Opinion
No. A-8328.
May 14, 1932.
(Syllabus.)
1. Evidence — identification of Liquor Seized Under Search Warrant. The failure of an officer to mark for identification, as required by section 7016, Comp. Stat. 1921, liquors seized under a search warrant, does not render such liquor inadmissible in evidence, when otherwise properly identified.
2. Appeal and Error — Review of Instruction in Absence of Exception. Where no exception is taken to an instruction, it will be examined by this court for the purpose of discovering fundamental error only.
Appeal from County Court, Cleveland County; Richard T. Pendleton, Judge.
W. C. Campbell was convicted of the unlawful possession of whisky, and he appeals. Affirmed.
W. B. Grigsby, for plaintiff in error.
J. Berry King, Atty. Gen., for the State.
The plaintiff in error, hereinafter called defendant, was convicted in the county court of Cleveland county of having the unlawful possession of whisky, and was sentenced to pay a fine of $50 and to serve 30 days in the county jail.

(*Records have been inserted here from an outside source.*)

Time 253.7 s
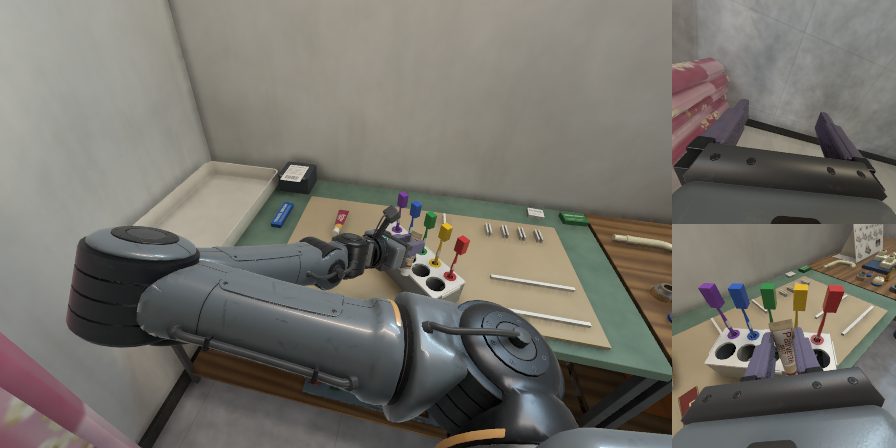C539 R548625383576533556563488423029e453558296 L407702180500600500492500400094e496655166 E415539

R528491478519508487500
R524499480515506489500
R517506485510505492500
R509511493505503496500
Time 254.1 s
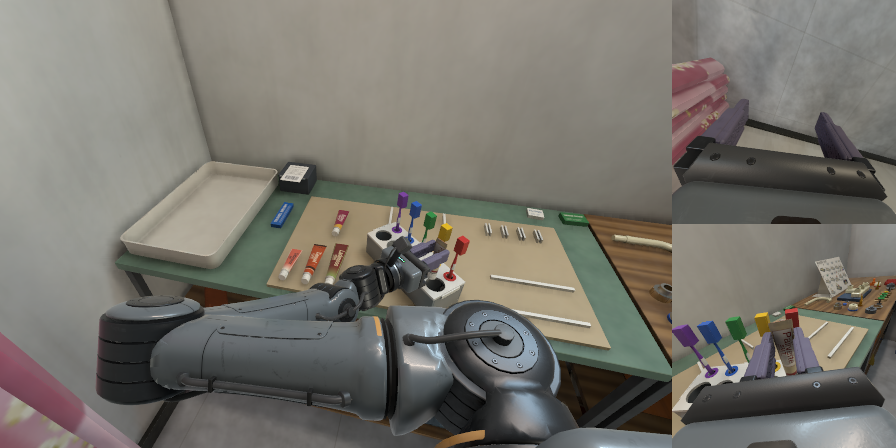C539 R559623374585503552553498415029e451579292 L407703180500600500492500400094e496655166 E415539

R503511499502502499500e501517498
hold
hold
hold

It is argued that the court erred in admitting the whisky found as evidence for the reason that it was not sufficiently identified. Section 7016, Comp. Stat. 1921, provides that liquors seized under search warrant shall be preserved for use as evidence, and officers seizing liquor are required to mark the bottles or containers for identification. This provision was not complied with by marking the bottles or containers. This provision is directory, and the failure to mark the containers did not render the search invalid nor the evidence obtained inadmissible if otherwise properly identified. Youngblood v. State, 32 Okla. Cr. 336, 240 P. 1100; Howard v. State, 39 Okla. Cr. 336, 265 P. 149.

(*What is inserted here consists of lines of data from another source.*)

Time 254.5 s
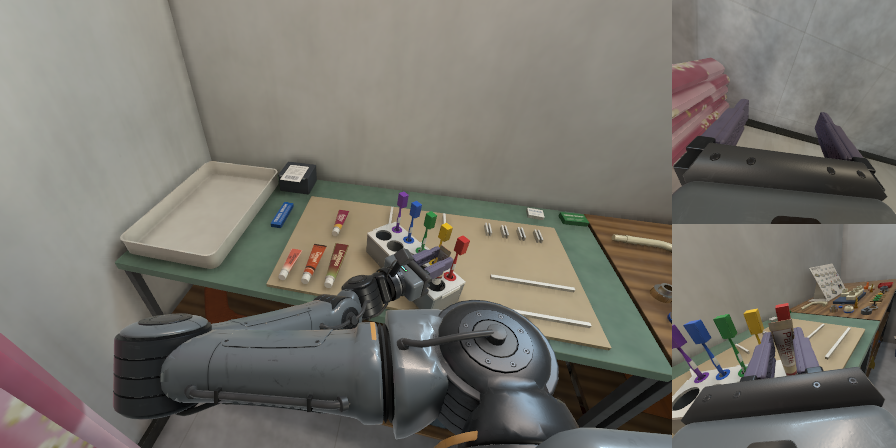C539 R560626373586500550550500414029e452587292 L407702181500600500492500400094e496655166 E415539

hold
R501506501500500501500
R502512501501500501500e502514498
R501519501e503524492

It is next urged that the court erred in his instructions defining the term "prima facie evidence." That part of the instructions complained of is identical with the instruction held erroneous in Walton v. State, 52 Okla. Cr. 24, 3 P.2d 212. No exception was reserved to this instruction. It is settled by many decisions of this court that, where no objection or exception is made to an instruction, such instruction will not be examined by this court for the purpose of discovering other than fundamental error. The error here is not fundamental.
The case is affirmed.
DAVENPORT, P. J., and CHAPPELL, J., concur.